How does your work benefit society? 

The 21st century is the digital era and every field has to adopt it. Medical treatments need to adopt the use of computers in designing and planning various treatment options. In developed countries, use of the computer simulations is a part of medical procedure for providing personalized treatments. Every human has a unique organ and anatomy and devices should be designed accordingly. Computer simulations give the flexibility to design various personalized biomedical equipment at a lower cost. The use of computer simulations directs the surgeons for better treatment paths and better outcomes. It has been proved that such simulations will reduce the rate of mortality and increase the effectiveness of medical treatments.

Your advice to students based on your experience?

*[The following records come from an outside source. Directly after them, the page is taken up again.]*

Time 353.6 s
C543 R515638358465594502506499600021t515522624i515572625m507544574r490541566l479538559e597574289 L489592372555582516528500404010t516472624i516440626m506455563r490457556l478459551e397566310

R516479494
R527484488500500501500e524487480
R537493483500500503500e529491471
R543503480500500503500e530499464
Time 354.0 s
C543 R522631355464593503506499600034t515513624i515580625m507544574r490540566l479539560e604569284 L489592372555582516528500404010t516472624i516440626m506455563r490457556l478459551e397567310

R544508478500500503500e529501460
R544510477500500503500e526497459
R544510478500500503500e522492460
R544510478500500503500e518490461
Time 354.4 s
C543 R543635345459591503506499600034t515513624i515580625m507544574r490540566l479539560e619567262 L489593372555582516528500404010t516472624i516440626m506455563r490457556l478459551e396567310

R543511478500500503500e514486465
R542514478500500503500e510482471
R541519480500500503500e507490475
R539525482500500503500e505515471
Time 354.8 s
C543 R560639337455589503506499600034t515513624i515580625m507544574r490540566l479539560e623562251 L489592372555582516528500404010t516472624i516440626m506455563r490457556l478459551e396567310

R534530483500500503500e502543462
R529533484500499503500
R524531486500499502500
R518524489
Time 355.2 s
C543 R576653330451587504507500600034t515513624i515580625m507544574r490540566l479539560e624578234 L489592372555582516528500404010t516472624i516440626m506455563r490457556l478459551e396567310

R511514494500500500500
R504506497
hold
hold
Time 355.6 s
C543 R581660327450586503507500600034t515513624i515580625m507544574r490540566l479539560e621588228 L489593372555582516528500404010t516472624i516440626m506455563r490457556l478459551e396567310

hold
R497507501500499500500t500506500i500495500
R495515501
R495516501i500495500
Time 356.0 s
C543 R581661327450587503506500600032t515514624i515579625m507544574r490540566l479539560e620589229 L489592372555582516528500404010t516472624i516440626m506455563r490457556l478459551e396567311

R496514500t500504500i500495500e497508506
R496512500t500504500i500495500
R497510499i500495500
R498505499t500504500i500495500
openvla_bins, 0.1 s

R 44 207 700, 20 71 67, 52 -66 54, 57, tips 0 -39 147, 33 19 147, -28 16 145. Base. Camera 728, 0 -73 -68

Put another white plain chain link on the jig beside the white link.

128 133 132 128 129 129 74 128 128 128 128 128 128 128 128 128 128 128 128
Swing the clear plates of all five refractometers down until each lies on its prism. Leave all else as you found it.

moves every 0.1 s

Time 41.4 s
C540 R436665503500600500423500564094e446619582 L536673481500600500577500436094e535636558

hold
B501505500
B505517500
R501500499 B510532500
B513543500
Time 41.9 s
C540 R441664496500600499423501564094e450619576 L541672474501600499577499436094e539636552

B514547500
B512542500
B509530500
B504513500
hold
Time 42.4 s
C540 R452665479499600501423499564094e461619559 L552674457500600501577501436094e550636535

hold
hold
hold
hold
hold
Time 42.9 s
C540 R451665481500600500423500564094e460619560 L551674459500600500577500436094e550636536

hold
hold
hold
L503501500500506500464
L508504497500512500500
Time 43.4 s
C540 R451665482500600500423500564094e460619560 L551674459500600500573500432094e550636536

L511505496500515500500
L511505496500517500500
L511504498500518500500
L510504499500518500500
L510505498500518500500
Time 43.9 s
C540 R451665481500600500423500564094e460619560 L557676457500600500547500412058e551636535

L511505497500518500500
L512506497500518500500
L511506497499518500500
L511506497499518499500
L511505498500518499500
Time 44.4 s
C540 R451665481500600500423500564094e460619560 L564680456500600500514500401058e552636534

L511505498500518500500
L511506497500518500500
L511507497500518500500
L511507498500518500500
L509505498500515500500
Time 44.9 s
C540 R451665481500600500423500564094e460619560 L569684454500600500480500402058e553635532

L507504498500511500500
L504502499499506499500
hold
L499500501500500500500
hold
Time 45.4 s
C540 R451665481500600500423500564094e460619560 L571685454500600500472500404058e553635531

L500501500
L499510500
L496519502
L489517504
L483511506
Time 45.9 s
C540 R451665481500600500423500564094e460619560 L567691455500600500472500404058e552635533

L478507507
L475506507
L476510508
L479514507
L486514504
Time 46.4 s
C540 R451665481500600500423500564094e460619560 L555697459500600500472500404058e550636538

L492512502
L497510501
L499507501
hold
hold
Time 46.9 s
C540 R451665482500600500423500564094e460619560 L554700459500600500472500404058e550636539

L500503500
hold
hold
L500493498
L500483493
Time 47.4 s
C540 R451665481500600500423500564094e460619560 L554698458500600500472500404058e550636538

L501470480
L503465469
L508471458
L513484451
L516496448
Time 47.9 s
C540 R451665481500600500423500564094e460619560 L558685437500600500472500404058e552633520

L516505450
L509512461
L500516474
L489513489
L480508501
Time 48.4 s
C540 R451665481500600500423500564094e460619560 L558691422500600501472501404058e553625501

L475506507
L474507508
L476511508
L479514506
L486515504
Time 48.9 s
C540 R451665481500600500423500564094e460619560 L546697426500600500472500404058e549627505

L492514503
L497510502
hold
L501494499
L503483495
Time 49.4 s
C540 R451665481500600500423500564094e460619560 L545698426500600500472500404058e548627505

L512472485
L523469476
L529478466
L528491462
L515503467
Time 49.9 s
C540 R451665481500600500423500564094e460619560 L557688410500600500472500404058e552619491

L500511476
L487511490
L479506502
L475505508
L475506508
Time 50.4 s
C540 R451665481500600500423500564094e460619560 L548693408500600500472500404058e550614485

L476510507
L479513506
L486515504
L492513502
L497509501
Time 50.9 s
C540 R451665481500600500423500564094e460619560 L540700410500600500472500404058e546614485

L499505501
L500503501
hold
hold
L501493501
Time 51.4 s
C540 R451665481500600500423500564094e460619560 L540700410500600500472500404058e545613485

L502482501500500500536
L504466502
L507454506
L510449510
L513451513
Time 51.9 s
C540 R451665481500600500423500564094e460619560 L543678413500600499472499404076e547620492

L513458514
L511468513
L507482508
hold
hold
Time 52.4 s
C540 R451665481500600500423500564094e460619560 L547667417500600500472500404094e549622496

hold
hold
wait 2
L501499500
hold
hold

My kind advice to all students is, please follow your heart. The career you choose should be very healthy, you should enjoy it while doing that. If you are not passionate about it or not enjoying it then you can’t achieve mastery. While choosing your career you should explore various options and you can discuss it with various experienced persons. This helps you to minimize confusion. Please don’t do anything for the sake of your parents or the people around you. If you follow such things, later in your life you will be unsatisfied with your work and career. Lastly, I would say follow your IKIGAI, it is a Japanese concept that helps you to choose the right career. You should choose a career that is a combination of what you are good at, your passion, what you love, what the world needs, and what you can be paid for. I would suggest everyone please do outdoor sports and read books. Outdoor sports keep you physically fit and reading books helps enrich yourself mentally. 

Future Plans?

I want to be a professor at a prestigious institute or a scientist in the biomedical device manufacturing industry. I would love to have my research group which works on improvements in healthcare infrastructure using computer simulations. In the future, I will be working on digital twins in healthcare, designing various heart valves, stents, and personalized healthcare products.